This disposition is not appropriate for publication and is not precedent except as provided by 9th Cir. R. 36-3.
The Honorable Lynn S. Adelman, District Judge for the United States District Court for the Eastern District of Wisconsin, sitting by designation.
The plaintiff appeals from a judgment of the district court granting the defendants' motion to dismiss his class action complaint, which asserts claims under the Securities Exchange Act of 1934. A complaint alleging securities fraud must comply with Federal Rules of Civil Procedure 8 and 9 and the pleading requirements of the Private Securities Litigation Reform Act, 15 U.S.C. § 78u-4(b).
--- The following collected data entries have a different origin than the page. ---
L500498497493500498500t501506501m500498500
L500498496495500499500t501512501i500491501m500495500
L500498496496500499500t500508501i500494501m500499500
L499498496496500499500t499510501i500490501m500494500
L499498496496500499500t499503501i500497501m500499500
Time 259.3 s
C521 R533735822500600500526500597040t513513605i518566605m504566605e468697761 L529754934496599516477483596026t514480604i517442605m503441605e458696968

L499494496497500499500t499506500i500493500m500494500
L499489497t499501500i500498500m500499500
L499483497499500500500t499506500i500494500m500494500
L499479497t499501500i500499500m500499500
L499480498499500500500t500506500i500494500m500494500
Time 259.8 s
In the present case, the district court concluded that the complaint did not satisfy these requirements because it did not adequately allege that the defendants made materially misleading statements or omissions and did not adequately state facts giving rise to a strong inference of scienter.
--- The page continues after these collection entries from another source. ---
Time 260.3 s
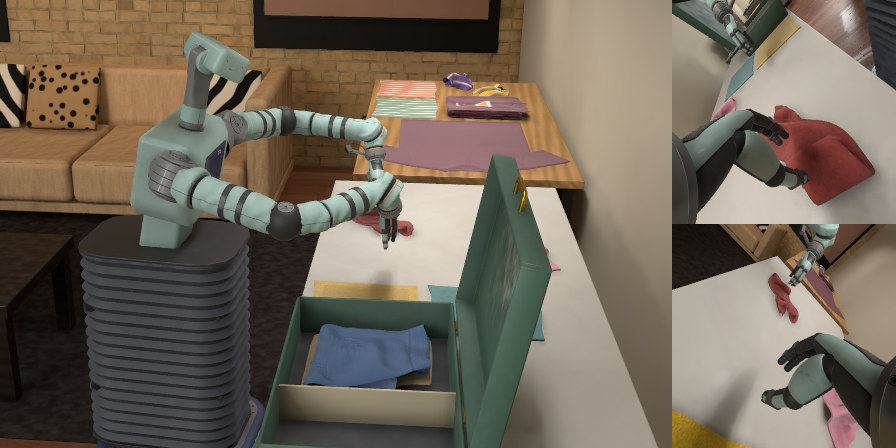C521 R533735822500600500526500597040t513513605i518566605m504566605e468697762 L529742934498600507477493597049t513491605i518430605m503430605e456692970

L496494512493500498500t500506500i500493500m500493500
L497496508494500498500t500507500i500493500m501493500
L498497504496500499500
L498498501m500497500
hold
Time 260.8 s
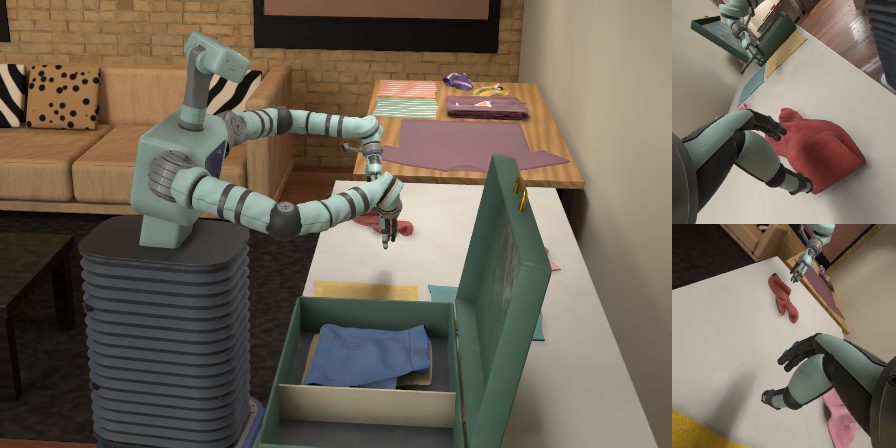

We agree with the district court that the complaint did not adequately allege that the defendants made materially misleading statements or omissions. The plaintiff does not allege that any of the defendants' statements were literally false. Instead, he alleges that when the defendants made positive statements about the safety of Qnexa, VIVUS's then-developmental weight-loss drug, they misled investors by failing to disclose information about certain side effects observed during the Qnexa clinical trials. However, the complaint does not give rise to a plausible inference that it is substantially likely that a reasonable investor wold have viewed that information as significantly altering the total mix of information the defendants made available about Qnexa's safety. See Matrixx Initiatives, Inc. v. Siracusano, ___ U.S. ___, 131 S.Ct. 1309, 1318 (2011).
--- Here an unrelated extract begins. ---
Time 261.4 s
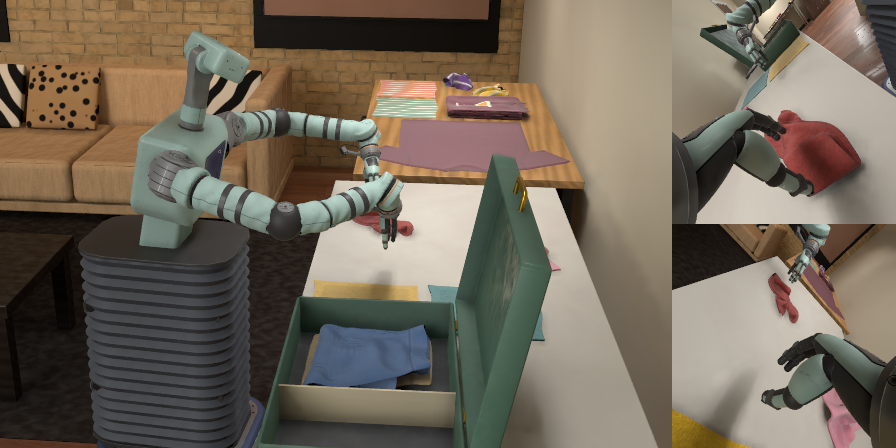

We also agree with the district court that the allegations of the complaint do not give rise to an inference of scienter that is "cogent and at least as compelling as any opposing inference one could draw from the facts alleged." Tellabs, Inc. v. Makor Issues & Rights, Ltd., 551 U.S. 308, 324 (2007). Even if we were to assume that the defendants materially misled investors when they made positive statements about the safety of Qnexa without also disclosing the side-effect data, the most compelling inference one can draw from the facts alleged is that the defendants were, at worst, negligent in failing to appreciate that a reasonable investor would deem the omitted data material. See In re VeriFone Holdings, Inc. Sec. Litig., 704 F.3d 694, 702 (9th Cir. 2012) (stating that negligence is insufficient to establish scienter).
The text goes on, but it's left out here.